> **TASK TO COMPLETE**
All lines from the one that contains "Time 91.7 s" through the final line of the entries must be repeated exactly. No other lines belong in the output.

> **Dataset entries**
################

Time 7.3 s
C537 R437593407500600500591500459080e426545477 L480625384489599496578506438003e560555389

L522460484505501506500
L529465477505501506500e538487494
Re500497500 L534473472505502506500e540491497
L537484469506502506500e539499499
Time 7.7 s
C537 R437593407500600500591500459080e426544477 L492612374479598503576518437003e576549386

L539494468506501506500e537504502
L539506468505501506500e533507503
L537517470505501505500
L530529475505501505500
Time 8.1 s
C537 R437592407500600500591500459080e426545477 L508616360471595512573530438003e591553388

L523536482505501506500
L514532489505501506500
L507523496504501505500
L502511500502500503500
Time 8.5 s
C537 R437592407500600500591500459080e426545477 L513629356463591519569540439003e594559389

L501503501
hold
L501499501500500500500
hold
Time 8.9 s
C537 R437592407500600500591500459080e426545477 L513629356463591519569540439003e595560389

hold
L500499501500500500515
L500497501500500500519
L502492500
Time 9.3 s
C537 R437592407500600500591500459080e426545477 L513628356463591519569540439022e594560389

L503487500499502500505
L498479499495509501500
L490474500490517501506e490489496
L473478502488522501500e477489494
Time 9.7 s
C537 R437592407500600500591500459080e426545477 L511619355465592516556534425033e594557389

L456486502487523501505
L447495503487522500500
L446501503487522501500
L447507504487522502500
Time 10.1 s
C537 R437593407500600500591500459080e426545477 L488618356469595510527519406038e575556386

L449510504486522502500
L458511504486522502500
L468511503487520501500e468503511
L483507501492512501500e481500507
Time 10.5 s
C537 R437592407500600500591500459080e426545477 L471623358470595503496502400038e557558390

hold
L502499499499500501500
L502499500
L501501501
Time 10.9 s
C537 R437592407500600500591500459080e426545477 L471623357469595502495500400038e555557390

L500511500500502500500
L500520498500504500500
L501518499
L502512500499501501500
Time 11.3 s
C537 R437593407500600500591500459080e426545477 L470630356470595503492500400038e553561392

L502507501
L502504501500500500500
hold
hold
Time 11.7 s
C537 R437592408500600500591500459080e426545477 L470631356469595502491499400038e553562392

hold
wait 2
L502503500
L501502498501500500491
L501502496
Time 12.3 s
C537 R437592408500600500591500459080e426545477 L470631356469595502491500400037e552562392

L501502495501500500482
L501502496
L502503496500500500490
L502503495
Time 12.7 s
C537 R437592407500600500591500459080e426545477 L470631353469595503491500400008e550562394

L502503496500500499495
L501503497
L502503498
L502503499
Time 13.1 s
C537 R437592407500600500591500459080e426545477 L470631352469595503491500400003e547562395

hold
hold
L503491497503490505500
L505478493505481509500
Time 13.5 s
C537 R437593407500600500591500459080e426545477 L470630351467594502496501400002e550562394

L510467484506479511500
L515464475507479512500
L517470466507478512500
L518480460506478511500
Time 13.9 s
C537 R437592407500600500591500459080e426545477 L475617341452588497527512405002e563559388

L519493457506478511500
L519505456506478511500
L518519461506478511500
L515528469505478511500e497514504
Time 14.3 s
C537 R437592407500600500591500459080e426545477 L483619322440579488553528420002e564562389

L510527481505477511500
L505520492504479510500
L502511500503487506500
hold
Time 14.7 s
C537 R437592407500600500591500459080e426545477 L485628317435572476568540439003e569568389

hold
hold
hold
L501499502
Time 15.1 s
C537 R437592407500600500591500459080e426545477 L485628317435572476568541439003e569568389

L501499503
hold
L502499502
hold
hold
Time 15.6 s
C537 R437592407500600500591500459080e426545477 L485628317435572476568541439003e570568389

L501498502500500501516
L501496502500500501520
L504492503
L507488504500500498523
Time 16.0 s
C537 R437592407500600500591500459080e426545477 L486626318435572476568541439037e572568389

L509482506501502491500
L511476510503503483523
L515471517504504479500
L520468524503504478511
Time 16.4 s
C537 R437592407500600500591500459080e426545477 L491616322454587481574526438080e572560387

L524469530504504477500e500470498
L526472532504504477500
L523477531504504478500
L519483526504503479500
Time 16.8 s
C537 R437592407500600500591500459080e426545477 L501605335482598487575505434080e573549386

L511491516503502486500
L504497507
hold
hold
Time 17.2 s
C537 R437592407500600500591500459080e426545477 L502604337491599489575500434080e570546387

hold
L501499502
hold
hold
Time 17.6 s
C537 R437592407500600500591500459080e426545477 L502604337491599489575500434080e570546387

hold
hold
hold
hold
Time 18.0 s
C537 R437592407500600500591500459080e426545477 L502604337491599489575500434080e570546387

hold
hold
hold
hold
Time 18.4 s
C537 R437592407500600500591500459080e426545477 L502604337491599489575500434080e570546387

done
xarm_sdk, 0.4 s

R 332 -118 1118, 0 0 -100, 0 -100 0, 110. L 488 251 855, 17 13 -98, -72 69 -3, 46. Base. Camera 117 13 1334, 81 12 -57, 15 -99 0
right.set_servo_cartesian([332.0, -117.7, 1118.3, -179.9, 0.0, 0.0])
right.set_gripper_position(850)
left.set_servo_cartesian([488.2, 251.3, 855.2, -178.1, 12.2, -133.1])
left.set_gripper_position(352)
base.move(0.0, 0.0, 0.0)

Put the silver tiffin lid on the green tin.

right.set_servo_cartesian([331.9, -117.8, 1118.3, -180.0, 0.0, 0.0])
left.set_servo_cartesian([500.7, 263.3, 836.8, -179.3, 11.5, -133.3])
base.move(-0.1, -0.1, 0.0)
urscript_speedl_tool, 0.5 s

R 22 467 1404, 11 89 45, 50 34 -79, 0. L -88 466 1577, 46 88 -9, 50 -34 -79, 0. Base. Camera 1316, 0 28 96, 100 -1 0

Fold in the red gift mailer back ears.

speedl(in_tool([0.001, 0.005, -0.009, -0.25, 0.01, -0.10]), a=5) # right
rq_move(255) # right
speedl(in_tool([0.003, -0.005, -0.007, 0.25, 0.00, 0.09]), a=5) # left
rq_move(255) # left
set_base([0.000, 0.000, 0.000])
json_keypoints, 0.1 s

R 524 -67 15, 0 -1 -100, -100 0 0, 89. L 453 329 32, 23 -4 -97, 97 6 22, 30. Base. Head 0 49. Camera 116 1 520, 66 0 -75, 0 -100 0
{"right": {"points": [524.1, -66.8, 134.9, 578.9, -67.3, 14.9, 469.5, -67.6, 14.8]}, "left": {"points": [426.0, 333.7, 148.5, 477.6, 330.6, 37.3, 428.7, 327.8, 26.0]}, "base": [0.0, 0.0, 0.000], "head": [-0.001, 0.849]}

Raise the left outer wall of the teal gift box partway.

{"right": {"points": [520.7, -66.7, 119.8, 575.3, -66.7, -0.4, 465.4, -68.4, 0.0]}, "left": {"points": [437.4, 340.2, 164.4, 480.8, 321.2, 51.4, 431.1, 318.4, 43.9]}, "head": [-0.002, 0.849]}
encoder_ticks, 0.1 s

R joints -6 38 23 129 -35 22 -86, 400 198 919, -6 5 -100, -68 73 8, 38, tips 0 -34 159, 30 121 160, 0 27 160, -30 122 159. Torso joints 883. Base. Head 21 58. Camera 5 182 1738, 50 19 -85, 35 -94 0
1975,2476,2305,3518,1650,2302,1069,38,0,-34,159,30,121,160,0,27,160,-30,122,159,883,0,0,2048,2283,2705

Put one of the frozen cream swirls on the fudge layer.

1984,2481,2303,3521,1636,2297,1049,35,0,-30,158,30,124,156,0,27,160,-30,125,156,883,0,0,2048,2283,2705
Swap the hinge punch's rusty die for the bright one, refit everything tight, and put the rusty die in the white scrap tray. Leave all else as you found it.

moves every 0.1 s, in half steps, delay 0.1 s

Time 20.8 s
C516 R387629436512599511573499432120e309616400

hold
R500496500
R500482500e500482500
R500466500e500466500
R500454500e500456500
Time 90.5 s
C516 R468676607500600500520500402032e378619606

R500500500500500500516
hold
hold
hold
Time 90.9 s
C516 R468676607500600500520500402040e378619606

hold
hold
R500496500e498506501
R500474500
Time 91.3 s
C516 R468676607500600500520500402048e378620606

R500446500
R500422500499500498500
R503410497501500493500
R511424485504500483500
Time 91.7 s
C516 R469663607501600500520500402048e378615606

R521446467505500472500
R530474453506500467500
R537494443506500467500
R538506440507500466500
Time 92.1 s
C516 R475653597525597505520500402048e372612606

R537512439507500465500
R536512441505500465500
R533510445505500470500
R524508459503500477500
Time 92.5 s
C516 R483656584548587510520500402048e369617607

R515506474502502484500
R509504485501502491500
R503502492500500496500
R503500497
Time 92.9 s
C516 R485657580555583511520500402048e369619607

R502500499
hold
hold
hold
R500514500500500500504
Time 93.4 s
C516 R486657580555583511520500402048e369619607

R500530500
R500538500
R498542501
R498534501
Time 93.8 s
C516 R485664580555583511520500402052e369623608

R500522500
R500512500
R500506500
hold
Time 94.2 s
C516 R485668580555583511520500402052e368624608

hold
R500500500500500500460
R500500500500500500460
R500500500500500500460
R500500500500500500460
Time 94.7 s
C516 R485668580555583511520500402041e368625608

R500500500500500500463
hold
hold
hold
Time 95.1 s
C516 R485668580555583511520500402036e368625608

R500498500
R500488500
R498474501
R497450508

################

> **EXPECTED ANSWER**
Time 91.7 s
C516 R469663607501600500520500402048e378615606

R521446467505500472500
R530474453506500467500
R537494443506500467500
R538506440507500466500
Time 92.1 s
C516 R475653597525597505520500402048e372612606

R537512439507500465500
R536512441505500465500
R533510445505500470500
R524508459503500477500
Time 92.5 s
C516 R483656584548587510520500402048e369617607

R515506474502502484500
R509504485501502491500
R503502492500500496500
R503500497
Time 92.9 s
C516 R485657580555583511520500402048e369619607

R502500499
hold
hold
hold
R500514500500500500504
Time 93.4 s
C516 R486657580555583511520500402048e369619607

R500530500
R500538500
R498542501
R498534501
Time 93.8 s
C516 R485664580555583511520500402052e369623608

R500522500
R500512500
R500506500
hold
Time 94.2 s
C516 R485668580555583511520500402052e368624608

hold
R500500500500500500460
R500500500500500500460
R500500500500500500460
R500500500500500500460
Time 94.7 s
C516 R485668580555583511520500402041e368625608

R500500500500500500463
hold
hold
hold
Time 95.1 s
C516 R485668580555583511520500402036e368625608

R500498500
R500488500
R498474501
R497450508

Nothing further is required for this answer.